Une réglementation peu connue de 2020 a alimenté le boom du crédit privé de détail
Boaz Weinstein pense que les investisseurs particuliers qui se sont lancés dans le crédit privé et l’ont regretté devraient poser une question simple à leurs conseillers patrimoniaux : « Combien avez-vous été payé ? »
L’investisseur activiste, qui a ciblé les fonds de Blue Owl, a affirmé dans un podcast plus tôt cette année que les conseillers étaient récompensés par des commissions lucratives pour orienter les clients vers des fonds de crédit privé de détail semi-liquides. Une analyse de Trading Insider a révélé que les conseillers ont collecté au moins 796 millions de dollars en vendant ces produits depuis 2020 – une aubaine rendue possible par une obscure exemption de la SEC qui a discrètement remodelé la façon dont le crédit privé est distribué aux riches investisseurs individuels.
Ces incitations ont contribué à ouvrir la voie aux 80 milliards de dollars de crédits privés de détail levés auprès des sociétés de développement commercial, un type de fonds d’investissement qui accorde des prêts directs aux petites et moyennes entreprises.

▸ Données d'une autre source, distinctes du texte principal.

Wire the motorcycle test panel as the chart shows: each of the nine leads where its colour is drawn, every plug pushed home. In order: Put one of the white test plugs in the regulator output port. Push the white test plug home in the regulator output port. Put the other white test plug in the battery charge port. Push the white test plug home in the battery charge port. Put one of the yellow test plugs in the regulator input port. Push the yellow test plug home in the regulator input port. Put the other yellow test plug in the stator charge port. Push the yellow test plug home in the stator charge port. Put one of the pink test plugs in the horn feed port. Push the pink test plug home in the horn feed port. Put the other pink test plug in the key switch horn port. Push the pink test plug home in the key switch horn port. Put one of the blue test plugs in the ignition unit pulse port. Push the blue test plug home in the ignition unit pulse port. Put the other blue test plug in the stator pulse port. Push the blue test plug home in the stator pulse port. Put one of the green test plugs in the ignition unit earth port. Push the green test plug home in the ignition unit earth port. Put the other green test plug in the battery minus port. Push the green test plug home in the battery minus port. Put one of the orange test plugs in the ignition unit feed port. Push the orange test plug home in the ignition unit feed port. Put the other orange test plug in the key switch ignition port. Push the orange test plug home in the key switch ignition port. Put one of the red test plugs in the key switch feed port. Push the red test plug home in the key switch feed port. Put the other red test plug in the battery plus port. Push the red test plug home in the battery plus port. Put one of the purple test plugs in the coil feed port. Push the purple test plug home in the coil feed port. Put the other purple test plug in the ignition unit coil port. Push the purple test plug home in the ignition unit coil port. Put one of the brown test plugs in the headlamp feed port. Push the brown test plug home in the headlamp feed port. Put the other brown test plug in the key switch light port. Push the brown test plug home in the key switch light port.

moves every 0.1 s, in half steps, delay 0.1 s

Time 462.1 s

Contrairement à l’entrée d’actifs privés dans les fonds de retraite, motivée par un décret et un changement imminent des règles de l’agence, la possibilité de facturer des frais différents pour différents clients et de faciliter la vente à des investisseurs individuels fortunés est née parce que la SEC a accepté une demande vieille de cinq ans pour une exemption aux règles de l’Investment Act.
Bien que certains coûts de commission ne soient pas signalés aux régulateurs, une analyse de Trading Insider indique que leur montant total pourrait dépasser largement le milliard de dollars.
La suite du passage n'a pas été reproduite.